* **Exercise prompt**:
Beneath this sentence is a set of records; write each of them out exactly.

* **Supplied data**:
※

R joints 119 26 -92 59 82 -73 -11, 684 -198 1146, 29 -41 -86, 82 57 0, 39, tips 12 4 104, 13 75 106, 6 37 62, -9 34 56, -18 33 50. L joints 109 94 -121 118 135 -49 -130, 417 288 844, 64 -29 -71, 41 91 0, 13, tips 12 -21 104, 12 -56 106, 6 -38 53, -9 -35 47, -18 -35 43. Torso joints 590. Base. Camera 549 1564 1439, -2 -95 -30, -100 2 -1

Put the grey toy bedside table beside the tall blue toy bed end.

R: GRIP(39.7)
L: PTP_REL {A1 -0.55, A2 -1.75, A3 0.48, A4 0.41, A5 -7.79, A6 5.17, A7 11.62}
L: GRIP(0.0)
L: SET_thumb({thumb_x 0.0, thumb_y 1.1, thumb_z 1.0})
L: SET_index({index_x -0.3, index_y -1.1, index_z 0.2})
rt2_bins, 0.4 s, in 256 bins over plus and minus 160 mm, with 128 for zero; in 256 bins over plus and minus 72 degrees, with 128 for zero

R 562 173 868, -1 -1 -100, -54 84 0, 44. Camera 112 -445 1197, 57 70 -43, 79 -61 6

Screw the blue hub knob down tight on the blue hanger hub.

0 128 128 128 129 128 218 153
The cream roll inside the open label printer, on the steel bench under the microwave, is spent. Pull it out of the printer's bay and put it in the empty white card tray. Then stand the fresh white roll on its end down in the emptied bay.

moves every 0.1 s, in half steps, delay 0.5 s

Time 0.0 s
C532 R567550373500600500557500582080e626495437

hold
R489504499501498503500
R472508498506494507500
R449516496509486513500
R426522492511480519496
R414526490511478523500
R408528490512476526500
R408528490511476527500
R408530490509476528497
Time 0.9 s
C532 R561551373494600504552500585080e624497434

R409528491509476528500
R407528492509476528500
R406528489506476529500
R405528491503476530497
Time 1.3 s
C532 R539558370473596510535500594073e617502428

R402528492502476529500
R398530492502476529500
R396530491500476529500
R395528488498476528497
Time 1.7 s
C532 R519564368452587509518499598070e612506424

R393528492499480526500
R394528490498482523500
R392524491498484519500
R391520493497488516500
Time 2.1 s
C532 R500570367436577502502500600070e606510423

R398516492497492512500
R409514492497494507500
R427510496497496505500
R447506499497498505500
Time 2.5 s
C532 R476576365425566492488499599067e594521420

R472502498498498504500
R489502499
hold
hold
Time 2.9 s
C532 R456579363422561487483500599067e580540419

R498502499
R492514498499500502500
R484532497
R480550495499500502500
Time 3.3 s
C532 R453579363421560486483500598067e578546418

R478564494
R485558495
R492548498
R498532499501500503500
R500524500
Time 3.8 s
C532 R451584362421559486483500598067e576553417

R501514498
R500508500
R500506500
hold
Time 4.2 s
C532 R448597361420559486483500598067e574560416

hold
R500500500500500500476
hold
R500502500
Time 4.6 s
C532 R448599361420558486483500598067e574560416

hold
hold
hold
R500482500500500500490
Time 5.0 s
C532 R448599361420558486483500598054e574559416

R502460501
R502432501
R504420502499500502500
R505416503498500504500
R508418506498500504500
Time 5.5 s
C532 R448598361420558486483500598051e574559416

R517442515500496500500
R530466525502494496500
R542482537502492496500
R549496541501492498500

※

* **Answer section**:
R joints 119 26 -92 59 82 -73 -11, 684 -198 1146, 29 -41 -86, 82 57 0, 39, tips 12 4 104, 13 75 106, 6 37 62, -9 34 56, -18 33 50. L joints 109 94 -121 118 135 -49 -130, 417 288 844, 64 -29 -71, 41 91 0, 13, tips 12 -21 104, 12 -56 106, 6 -38 53, -9 -35 47, -18 -35 43. Torso joints 590. Base. Camera 549 1564 1439, -2 -95 -30, -100 2 -1

Put the grey toy bedside table beside the tall blue toy bed end.

R: GRIP(39.7)
L: PTP_REL {A1 -0.55, A2 -1.75, A3 0.48, A4 0.41, A5 -7.79, A6 5.17, A7 11.62}
L: GRIP(0.0)
L: SET_thumb({thumb_x 0.0, thumb_y 1.1, thumb_z 1.0})
L: SET_index({index_x -0.3, index_y -1.1, index_z 0.2})
rt2_bins, 0.4 s, in 256 bins over plus and minus 160 mm, with 128 for zero; in 256 bins over plus and minus 72 degrees, with 128 for zero

R 562 173 868, -1 -1 -100, -54 84 0, 44. Camera 112 -445 1197, 57 70 -43, 79 -61 6

Screw the blue hub knob down tight on the blue hanger hub.

0 128 128 128 129 128 218 153
The cream roll inside the open label printer, on the steel bench under the microwave, is spent. Pull it out of the printer's bay and put it in the empty white card tray. Then stand the fresh white roll on its end down in the emptied bay.

moves every 0.1 s, in half steps, delay 0.5 s

Time 0.0 s
C532 R567550373500600500557500582080e626495437

hold
R489504499501498503500
R472508498506494507500
R449516496509486513500
R426522492511480519496
R414526490511478523500
R408528490512476526500
R408528490511476527500
R408530490509476528497
Time 0.9 s
C532 R561551373494600504552500585080e624497434

R409528491509476528500
R407528492509476528500
R406528489506476529500
R405528491503476530497
Time 1.3 s
C532 R539558370473596510535500594073e617502428

R402528492502476529500
R398530492502476529500
R396530491500476529500
R395528488498476528497
Time 1.7 s
C532 R519564368452587509518499598070e612506424

R393528492499480526500
R394528490498482523500
R392524491498484519500
R391520493497488516500
Time 2.1 s
C532 R500570367436577502502500600070e606510423

R398516492497492512500
R409514492497494507500
R427510496497496505500
R447506499497498505500
Time 2.5 s
C532 R476576365425566492488499599067e594521420

R472502498498498504500
R489502499
hold
hold
Time 2.9 s
C532 R456579363422561487483500599067e580540419

R498502499
R492514498499500502500
R484532497
R480550495499500502500
Time 3.3 s
C532 R453579363421560486483500598067e578546418

R478564494
R485558495
R492548498
R498532499501500503500
R500524500
Time 3.8 s
C532 R451584362421559486483500598067e576553417

R501514498
R500508500
R500506500
hold
Time 4.2 s
C532 R448597361420559486483500598067e574560416

hold
R500500500500500500476
hold
R500502500
Time 4.6 s
C532 R448599361420558486483500598067e574560416

hold
hold
hold
R500482500500500500490
Time 5.0 s
C532 R448599361420558486483500598054e574559416

R502460501
R502432501
R504420502499500502500
R505416503498500504500
R508418506498500504500
Time 5.5 s
C532 R448598361420558486483500598051e574559416

R517442515500496500500
R530466525502494496500
R542482537502492496500
R549496541501492498500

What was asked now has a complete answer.